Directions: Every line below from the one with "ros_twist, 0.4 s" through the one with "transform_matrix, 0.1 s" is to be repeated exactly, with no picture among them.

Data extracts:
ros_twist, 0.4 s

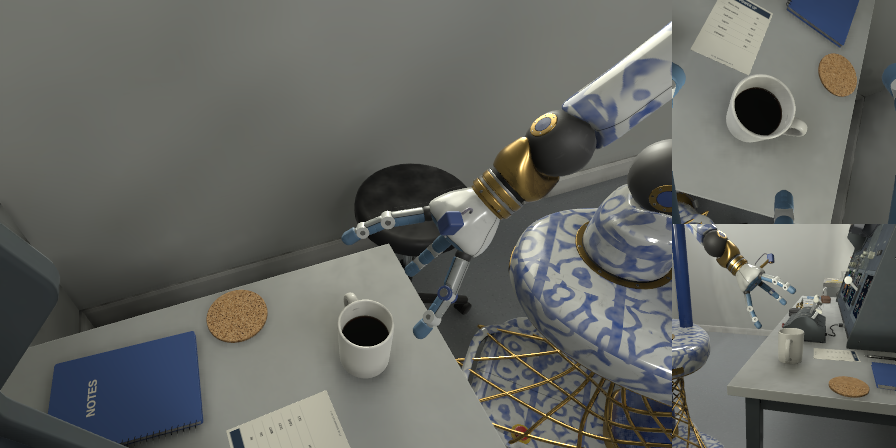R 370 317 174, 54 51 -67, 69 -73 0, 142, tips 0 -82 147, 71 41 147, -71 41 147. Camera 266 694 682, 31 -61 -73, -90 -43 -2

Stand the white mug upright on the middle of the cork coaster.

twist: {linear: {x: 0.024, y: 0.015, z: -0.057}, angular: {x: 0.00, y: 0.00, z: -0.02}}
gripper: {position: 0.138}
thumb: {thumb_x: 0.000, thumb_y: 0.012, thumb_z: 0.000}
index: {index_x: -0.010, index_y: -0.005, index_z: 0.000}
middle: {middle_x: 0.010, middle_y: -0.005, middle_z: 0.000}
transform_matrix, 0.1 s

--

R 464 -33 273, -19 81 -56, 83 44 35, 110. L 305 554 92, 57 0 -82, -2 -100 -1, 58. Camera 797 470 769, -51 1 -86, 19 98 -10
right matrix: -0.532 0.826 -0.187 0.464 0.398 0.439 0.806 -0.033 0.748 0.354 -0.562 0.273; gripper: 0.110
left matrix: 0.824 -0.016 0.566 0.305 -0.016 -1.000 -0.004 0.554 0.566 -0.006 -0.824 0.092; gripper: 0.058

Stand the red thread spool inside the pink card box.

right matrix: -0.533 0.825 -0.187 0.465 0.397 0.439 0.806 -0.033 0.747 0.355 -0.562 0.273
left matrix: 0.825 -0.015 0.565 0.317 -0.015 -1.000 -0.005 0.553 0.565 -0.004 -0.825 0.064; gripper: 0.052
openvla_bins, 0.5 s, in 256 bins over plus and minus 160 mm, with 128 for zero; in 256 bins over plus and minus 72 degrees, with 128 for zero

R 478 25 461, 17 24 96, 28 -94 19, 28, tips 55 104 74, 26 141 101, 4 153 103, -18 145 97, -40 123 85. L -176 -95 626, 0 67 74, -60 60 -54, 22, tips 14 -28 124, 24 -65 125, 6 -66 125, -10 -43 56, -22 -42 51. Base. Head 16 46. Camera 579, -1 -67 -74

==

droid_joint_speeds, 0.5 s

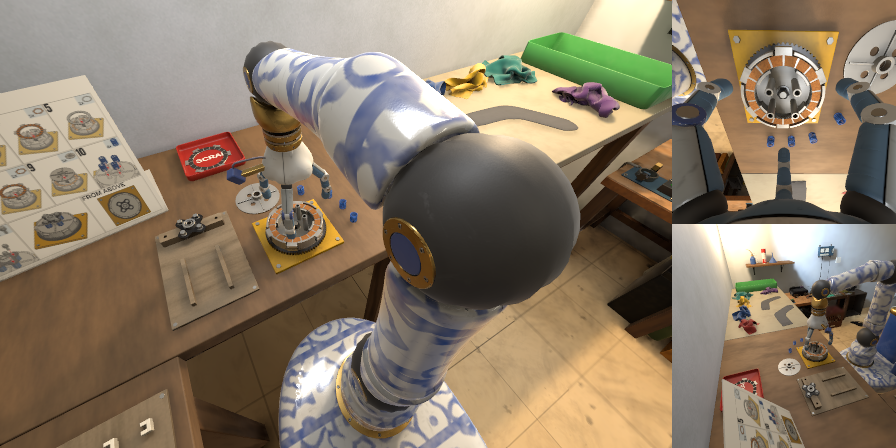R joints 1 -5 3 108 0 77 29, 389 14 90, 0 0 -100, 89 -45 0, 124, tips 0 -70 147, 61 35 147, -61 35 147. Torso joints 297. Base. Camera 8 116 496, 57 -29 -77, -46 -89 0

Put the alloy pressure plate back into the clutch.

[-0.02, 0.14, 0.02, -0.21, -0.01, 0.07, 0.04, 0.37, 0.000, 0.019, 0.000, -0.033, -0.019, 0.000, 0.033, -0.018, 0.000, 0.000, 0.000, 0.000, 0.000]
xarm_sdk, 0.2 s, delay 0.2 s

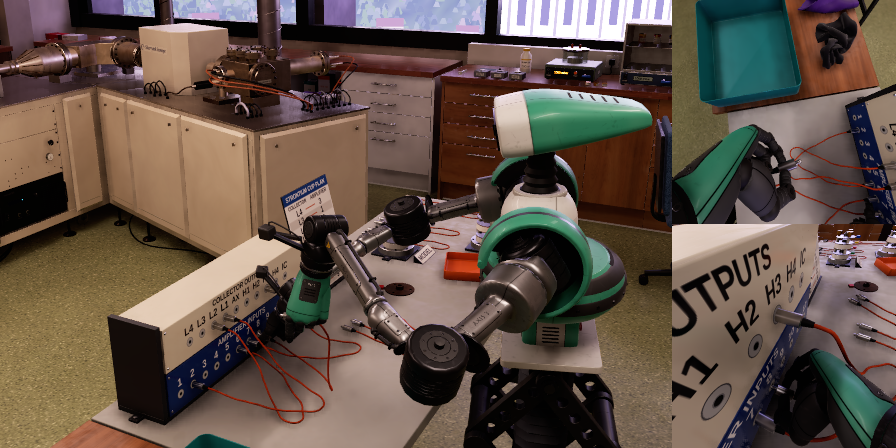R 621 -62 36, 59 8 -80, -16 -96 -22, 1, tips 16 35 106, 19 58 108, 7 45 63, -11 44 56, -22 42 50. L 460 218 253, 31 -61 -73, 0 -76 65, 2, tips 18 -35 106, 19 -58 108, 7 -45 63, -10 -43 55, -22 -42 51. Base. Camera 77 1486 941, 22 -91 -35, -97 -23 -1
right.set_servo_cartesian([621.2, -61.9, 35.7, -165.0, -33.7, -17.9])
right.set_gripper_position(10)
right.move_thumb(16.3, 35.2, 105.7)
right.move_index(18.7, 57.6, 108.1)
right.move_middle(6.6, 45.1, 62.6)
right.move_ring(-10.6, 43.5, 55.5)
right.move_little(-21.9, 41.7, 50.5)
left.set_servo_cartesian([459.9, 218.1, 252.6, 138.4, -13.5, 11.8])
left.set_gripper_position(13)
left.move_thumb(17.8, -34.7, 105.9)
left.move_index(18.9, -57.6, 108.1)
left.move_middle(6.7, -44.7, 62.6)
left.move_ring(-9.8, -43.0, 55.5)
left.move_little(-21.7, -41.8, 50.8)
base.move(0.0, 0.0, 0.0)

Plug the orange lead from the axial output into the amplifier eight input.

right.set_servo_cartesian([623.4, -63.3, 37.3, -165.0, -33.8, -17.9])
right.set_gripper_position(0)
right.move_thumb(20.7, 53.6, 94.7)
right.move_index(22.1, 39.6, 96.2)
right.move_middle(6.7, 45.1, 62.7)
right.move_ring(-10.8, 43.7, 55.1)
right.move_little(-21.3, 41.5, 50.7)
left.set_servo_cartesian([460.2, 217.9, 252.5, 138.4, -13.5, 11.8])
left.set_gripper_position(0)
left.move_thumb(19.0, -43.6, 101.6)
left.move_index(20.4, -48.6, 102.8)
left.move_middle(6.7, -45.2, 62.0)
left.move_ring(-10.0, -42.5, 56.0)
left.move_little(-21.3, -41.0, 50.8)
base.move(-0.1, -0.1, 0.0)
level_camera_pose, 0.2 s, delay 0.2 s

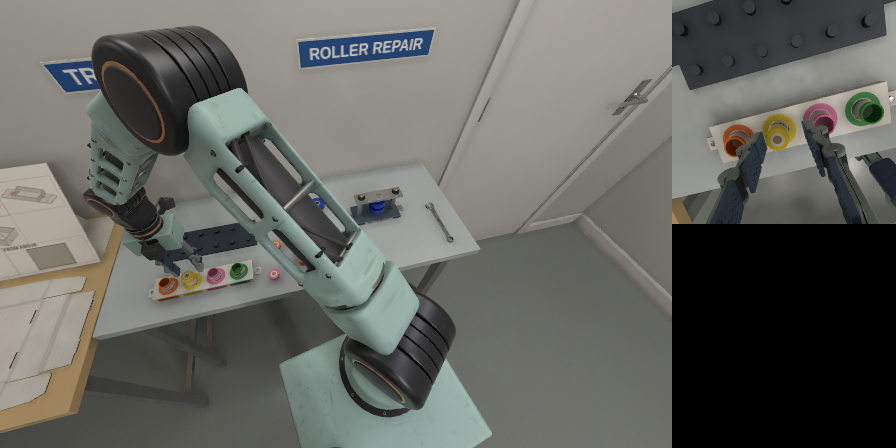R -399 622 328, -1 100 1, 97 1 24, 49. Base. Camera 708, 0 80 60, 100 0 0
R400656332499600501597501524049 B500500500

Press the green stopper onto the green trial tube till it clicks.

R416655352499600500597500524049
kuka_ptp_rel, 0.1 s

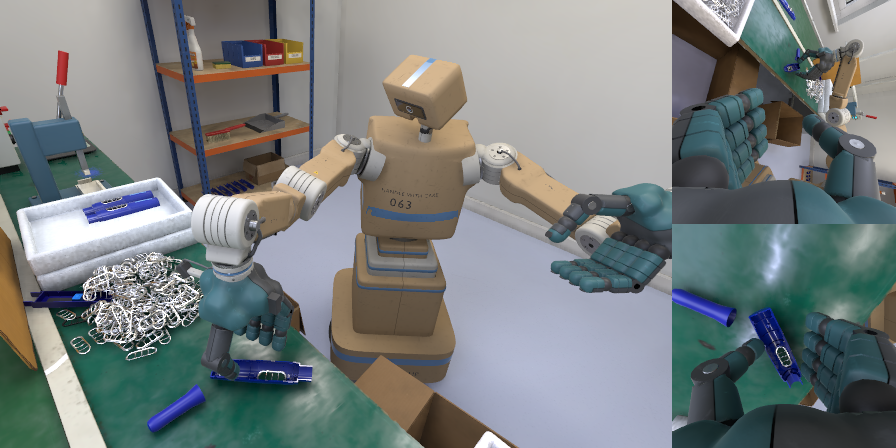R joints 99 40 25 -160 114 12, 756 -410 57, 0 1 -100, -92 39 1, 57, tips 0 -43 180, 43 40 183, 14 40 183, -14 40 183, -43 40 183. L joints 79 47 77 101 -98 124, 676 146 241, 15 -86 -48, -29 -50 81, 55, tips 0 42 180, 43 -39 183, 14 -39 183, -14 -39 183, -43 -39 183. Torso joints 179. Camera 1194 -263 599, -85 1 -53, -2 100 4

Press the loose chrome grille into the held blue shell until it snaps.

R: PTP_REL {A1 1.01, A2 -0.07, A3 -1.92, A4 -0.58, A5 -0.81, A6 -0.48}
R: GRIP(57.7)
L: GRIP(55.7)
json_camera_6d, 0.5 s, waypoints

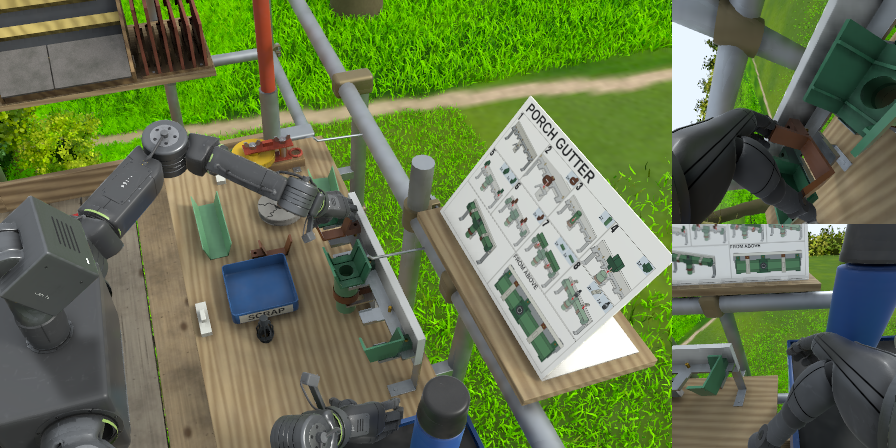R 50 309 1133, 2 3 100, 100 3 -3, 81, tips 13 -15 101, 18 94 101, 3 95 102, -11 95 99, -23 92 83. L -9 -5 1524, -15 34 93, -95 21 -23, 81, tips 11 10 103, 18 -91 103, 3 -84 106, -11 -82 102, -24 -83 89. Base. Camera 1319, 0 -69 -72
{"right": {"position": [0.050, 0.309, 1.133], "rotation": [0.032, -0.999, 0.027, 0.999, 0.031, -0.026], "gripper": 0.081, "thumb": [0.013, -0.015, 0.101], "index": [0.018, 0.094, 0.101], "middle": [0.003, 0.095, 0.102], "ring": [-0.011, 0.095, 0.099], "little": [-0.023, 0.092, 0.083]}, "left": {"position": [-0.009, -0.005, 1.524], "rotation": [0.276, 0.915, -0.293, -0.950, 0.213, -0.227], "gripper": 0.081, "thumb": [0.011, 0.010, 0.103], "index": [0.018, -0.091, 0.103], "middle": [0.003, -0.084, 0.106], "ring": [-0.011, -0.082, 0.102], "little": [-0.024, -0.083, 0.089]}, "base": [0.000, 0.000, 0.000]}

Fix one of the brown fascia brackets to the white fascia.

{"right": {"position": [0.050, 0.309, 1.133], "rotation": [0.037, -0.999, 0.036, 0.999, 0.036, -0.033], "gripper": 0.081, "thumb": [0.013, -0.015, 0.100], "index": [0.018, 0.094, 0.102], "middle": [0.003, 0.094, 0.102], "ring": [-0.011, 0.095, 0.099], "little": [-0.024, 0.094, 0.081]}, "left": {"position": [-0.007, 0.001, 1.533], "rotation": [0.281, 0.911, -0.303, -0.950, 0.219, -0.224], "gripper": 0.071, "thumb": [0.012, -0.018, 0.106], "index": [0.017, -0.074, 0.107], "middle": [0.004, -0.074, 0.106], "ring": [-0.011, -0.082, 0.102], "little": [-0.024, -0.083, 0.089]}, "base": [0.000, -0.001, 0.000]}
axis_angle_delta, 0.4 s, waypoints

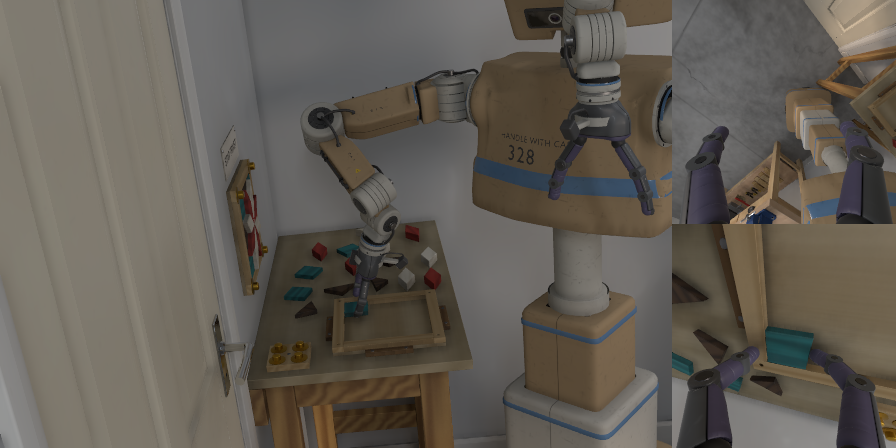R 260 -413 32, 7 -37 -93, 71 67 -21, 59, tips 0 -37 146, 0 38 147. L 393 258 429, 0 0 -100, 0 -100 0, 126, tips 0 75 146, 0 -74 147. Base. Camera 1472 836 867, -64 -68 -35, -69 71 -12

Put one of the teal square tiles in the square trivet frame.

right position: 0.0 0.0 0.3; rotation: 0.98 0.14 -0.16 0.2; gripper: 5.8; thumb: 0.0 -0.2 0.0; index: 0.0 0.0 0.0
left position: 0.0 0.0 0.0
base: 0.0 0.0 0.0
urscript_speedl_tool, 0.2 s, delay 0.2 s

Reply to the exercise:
ros_twist, 0.4 s

R 370 317 174, 54 51 -67, 69 -73 0, 142, tips 0 -82 147, 71 41 147, -71 41 147. Camera 266 694 682, 31 -61 -73, -90 -43 -2

Stand the white mug upright on the middle of the cork coaster.

twist: {linear: {x: 0.024, y: 0.015, z: -0.057}, angular: {x: 0.00, y: 0.00, z: -0.02}}
gripper: {position: 0.138}
thumb: {thumb_x: 0.000, thumb_y: 0.012, thumb_z: 0.000}
index: {index_x: -0.010, index_y: -0.005, index_z: 0.000}
middle: {middle_x: 0.010, middle_y: -0.005, middle_z: 0.000}
transform_matrix, 0.1 s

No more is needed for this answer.